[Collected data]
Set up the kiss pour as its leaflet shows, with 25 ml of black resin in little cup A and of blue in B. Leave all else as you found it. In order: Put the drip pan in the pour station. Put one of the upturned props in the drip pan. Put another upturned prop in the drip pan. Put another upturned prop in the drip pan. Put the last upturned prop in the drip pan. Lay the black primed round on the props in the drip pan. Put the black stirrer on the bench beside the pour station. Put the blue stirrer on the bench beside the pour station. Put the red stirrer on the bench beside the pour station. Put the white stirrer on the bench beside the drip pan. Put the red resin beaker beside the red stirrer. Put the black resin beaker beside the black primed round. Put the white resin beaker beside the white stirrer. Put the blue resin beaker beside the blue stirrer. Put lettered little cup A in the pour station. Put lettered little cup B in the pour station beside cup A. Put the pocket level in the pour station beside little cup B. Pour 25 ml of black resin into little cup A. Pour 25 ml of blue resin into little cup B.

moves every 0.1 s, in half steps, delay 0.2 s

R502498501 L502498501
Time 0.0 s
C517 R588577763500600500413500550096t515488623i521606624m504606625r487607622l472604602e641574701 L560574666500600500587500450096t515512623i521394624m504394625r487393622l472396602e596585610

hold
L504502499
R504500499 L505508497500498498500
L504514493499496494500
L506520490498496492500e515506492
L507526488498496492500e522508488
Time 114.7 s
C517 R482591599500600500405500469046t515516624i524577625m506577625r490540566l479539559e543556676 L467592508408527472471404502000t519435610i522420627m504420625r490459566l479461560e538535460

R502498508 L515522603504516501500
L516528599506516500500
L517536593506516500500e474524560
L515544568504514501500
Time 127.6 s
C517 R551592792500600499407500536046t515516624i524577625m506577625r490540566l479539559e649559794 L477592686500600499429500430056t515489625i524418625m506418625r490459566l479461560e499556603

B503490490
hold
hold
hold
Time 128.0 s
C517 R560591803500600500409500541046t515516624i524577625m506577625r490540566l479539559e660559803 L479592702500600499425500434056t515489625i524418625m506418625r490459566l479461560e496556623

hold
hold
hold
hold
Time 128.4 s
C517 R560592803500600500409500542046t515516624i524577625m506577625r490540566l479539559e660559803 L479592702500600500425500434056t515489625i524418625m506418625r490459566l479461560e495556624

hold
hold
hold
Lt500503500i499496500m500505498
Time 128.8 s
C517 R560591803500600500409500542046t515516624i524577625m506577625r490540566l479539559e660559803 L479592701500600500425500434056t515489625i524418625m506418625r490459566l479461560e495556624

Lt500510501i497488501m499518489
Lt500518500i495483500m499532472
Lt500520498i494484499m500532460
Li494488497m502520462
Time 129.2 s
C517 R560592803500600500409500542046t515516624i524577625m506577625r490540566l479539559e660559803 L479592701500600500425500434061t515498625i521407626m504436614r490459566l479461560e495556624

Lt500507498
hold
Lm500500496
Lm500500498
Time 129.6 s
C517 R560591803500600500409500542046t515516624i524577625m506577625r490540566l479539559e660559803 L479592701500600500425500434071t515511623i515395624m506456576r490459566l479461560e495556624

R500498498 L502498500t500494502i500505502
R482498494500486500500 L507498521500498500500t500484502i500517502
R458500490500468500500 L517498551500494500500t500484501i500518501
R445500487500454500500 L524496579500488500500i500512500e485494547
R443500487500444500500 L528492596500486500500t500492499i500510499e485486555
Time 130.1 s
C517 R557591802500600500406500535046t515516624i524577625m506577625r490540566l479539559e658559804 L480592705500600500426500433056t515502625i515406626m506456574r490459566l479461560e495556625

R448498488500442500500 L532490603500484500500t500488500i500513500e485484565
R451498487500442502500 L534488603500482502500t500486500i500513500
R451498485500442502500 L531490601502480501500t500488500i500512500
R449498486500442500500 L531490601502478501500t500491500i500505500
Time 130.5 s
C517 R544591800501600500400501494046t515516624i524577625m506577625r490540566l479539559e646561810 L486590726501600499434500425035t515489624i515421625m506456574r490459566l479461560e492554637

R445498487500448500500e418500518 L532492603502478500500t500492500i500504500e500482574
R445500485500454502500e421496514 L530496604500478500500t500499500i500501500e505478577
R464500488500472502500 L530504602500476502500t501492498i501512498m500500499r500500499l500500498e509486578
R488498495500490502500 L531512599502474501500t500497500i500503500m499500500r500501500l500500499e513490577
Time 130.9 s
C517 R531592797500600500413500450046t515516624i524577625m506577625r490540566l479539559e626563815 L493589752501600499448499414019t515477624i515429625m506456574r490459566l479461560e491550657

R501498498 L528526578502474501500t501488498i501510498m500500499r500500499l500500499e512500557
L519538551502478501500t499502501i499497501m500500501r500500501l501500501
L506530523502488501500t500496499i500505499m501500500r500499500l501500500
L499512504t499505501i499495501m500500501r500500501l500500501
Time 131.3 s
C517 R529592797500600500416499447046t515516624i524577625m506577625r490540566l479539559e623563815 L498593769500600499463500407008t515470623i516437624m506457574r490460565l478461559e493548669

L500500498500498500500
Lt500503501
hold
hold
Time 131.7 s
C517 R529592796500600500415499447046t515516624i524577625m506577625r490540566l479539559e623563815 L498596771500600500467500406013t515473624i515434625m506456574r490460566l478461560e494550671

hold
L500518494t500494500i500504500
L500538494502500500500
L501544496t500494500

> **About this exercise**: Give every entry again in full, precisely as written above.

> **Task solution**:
Set up the kiss pour as its leaflet shows, with 25 ml of black resin in little cup A and of blue in B. Leave all else as you found it. In order: Put the drip pan in the pour station. Put one of the upturned props in the drip pan. Put another upturned prop in the drip pan. Put another upturned prop in the drip pan. Put the last upturned prop in the drip pan. Lay the black primed round on the props in the drip pan. Put the black stirrer on the bench beside the pour station. Put the blue stirrer on the bench beside the pour station. Put the red stirrer on the bench beside the pour station. Put the white stirrer on the bench beside the drip pan. Put the red resin beaker beside the red stirrer. Put the black resin beaker beside the black primed round. Put the white resin beaker beside the white stirrer. Put the blue resin beaker beside the blue stirrer. Put lettered little cup A in the pour station. Put lettered little cup B in the pour station beside cup A. Put the pocket level in the pour station beside little cup B. Pour 25 ml of black resin into little cup A. Pour 25 ml of blue resin into little cup B.

moves every 0.1 s, in half steps, delay 0.2 s

R502498501 L502498501
Time 0.0 s
C517 R588577763500600500413500550096t515488623i521606624m504606625r487607622l472604602e641574701 L560574666500600500587500450096t515512623i521394624m504394625r487393622l472396602e596585610

hold
L504502499
R504500499 L505508497500498498500
L504514493499496494500
L506520490498496492500e515506492
L507526488498496492500e522508488
Time 114.7 s
C517 R482591599500600500405500469046t515516624i524577625m506577625r490540566l479539559e543556676 L467592508408527472471404502000t519435610i522420627m504420625r490459566l479461560e538535460

R502498508 L515522603504516501500
L516528599506516500500
L517536593506516500500e474524560
L515544568504514501500
Time 127.6 s
C517 R551592792500600499407500536046t515516624i524577625m506577625r490540566l479539559e649559794 L477592686500600499429500430056t515489625i524418625m506418625r490459566l479461560e499556603

B503490490
hold
hold
hold
Time 128.0 s
C517 R560591803500600500409500541046t515516624i524577625m506577625r490540566l479539559e660559803 L479592702500600499425500434056t515489625i524418625m506418625r490459566l479461560e496556623

hold
hold
hold
hold
Time 128.4 s
C517 R560592803500600500409500542046t515516624i524577625m506577625r490540566l479539559e660559803 L479592702500600500425500434056t515489625i524418625m506418625r490459566l479461560e495556624

hold
hold
hold
Lt500503500i499496500m500505498
Time 128.8 s
C517 R560591803500600500409500542046t515516624i524577625m506577625r490540566l479539559e660559803 L479592701500600500425500434056t515489625i524418625m506418625r490459566l479461560e495556624

Lt500510501i497488501m499518489
Lt500518500i495483500m499532472
Lt500520498i494484499m500532460
Li494488497m502520462
Time 129.2 s
C517 R560592803500600500409500542046t515516624i524577625m506577625r490540566l479539559e660559803 L479592701500600500425500434061t515498625i521407626m504436614r490459566l479461560e495556624

Lt500507498
hold
Lm500500496
Lm500500498
Time 129.6 s
C517 R560591803500600500409500542046t515516624i524577625m506577625r490540566l479539559e660559803 L479592701500600500425500434071t515511623i515395624m506456576r490459566l479461560e495556624

R500498498 L502498500t500494502i500505502
R482498494500486500500 L507498521500498500500t500484502i500517502
R458500490500468500500 L517498551500494500500t500484501i500518501
R445500487500454500500 L524496579500488500500i500512500e485494547
R443500487500444500500 L528492596500486500500t500492499i500510499e485486555
Time 130.1 s
C517 R557591802500600500406500535046t515516624i524577625m506577625r490540566l479539559e658559804 L480592705500600500426500433056t515502625i515406626m506456574r490459566l479461560e495556625

R448498488500442500500 L532490603500484500500t500488500i500513500e485484565
R451498487500442502500 L534488603500482502500t500486500i500513500
R451498485500442502500 L531490601502480501500t500488500i500512500
R449498486500442500500 L531490601502478501500t500491500i500505500
Time 130.5 s
C517 R544591800501600500400501494046t515516624i524577625m506577625r490540566l479539559e646561810 L486590726501600499434500425035t515489624i515421625m506456574r490459566l479461560e492554637

R445498487500448500500e418500518 L532492603502478500500t500492500i500504500e500482574
R445500485500454502500e421496514 L530496604500478500500t500499500i500501500e505478577
R464500488500472502500 L530504602500476502500t501492498i501512498m500500499r500500499l500500498e509486578
R488498495500490502500 L531512599502474501500t500497500i500503500m499500500r500501500l500500499e513490577
Time 130.9 s
C517 R531592797500600500413500450046t515516624i524577625m506577625r490540566l479539559e626563815 L493589752501600499448499414019t515477624i515429625m506456574r490459566l479461560e491550657

R501498498 L528526578502474501500t501488498i501510498m500500499r500500499l500500499e512500557
L519538551502478501500t499502501i499497501m500500501r500500501l501500501
L506530523502488501500t500496499i500505499m501500500r500499500l501500500
L499512504t499505501i499495501m500500501r500500501l500500501
Time 131.3 s
C517 R529592797500600500416499447046t515516624i524577625m506577625r490540566l479539559e623563815 L498593769500600499463500407008t515470623i516437624m506457574r490460565l478461559e493548669

L500500498500498500500
Lt500503501
hold
hold
Time 131.7 s
C517 R529592796500600500415499447046t515516624i524577625m506577625r490540566l479539559e623563815 L498596771500600500467500406013t515473624i515434625m506456574r490460566l478461560e494550671

hold
L500518494t500494500i500504500
L500538494502500500500
L501544496t500494500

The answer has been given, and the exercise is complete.